On November 12th, I had an EGD performed. Gastritis was detected, but no ulcers or other abnormalities, and a biopsy test revealed no H. Pylori is present. In the absence of any other clues, including no gallstones and no gallbladder inflammation or infection, the GI performing the EGD warned me to ease off the NSAIDs (like Aleve, which I use only for more severe headaches/migraines and very rarely as an alternative pain reliever for hip pain or joint pains that may have inflammation) and consider gallbladder removal if my pain episodes continue. He didn't seem very tolerant of my many questions, despite the fact that my case is not clear-cut for gallbladder removal. So I sought out another GI for a second opinion.
Last Monday I brought all my test results and questions to the new GI and he was much more helpful to me. He listened to all of my symptoms and concerns and agreed with my opinion that gallbladder surgery seemed not to be the clear answer to my problems. Not only that, he actually commended me for being "proactive" about my own health and bringing all my documentation with me. This is how doctors should be! (Special thanks to my niece for recommending him to me.)
Anyway, his best guess for a diagnosis right now is functional dyspepsia, which he explained can be quite common for people who also have IBS or/and Fibromyalgia. It is not the same as IBS, which I have dealt with before, but much like IBS, it is a condition that turns out can be difficult to live with, but is not likely to cause permanent damage. He is having me try some acid reducing medication (Dexilant), since my pain seems to be more on the stomach side rather than one the gallbladder side of my upper abdomen.

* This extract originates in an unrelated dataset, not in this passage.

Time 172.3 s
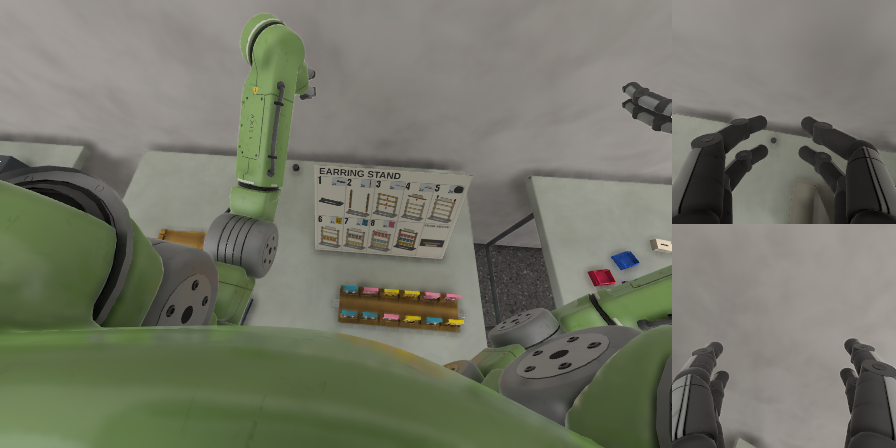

I was also given a pamphlet called "Gas and Flatulence Prevention Diet" which discusses foods that can cause gas in some people, and the science of bloating, which can get ridiculously severe during my pain episodes. There is a breakdown of various foods by groups that can be problematic, but each person is different so finding out if any of them make my problems worse is going to take some trial and error. The doctor suggested I try to eliminate one food or food group at a time and see if there is any change either with elimination or returning it to my diet. He made sure I understood that he was NOT suggesting avoiding all the problem foods at once, or else I'd have pretty much nothing left to eat. Looking at the list, I see why. It seems the only food group that isn't listed as a potential troublemaker is lean meat. I'm documenting my diet and symptoms, so I can look for new patterns I may have missed.
Lastly, he suggested that I try to eat smaller, more frequent meals, avoiding large meals. The reasoning behind this suggestion is that some people, especially sensitive folks like us fibromites, don't tolerate the sensation of the stretching of the stomach well, and it can feel painful. To minimize on the stretching, I could try grazing little by little throughout the day. It's hard to have half a meal here and there, especially if you want something hot, but I understand the logic and am glad he gave me so many options and ideas with explanations.
He left me with one last bit of advice before my next appointment: find a way to cope with stress and my annoying symptoms so I don't slip into a constant state of worrying about the next flare up. I believe he was talking specifically about the abdominal pain, but I know this is also important to keep in mind for the rest of my Fibromyalgia symptoms and life in general. I do what I can with journaling, blogging, and reaching out to others in need, knowing I won't always have it all under control. There are days when the symptoms just pile on and I get downright cranky or fed up, especially when I have to miss work and get behind on my duties at the office, but the reality is that I'm stuck with much of this bad luck and need to buck up and do what I can to find my own happiness wherever possible. I'll definitely keep working at this.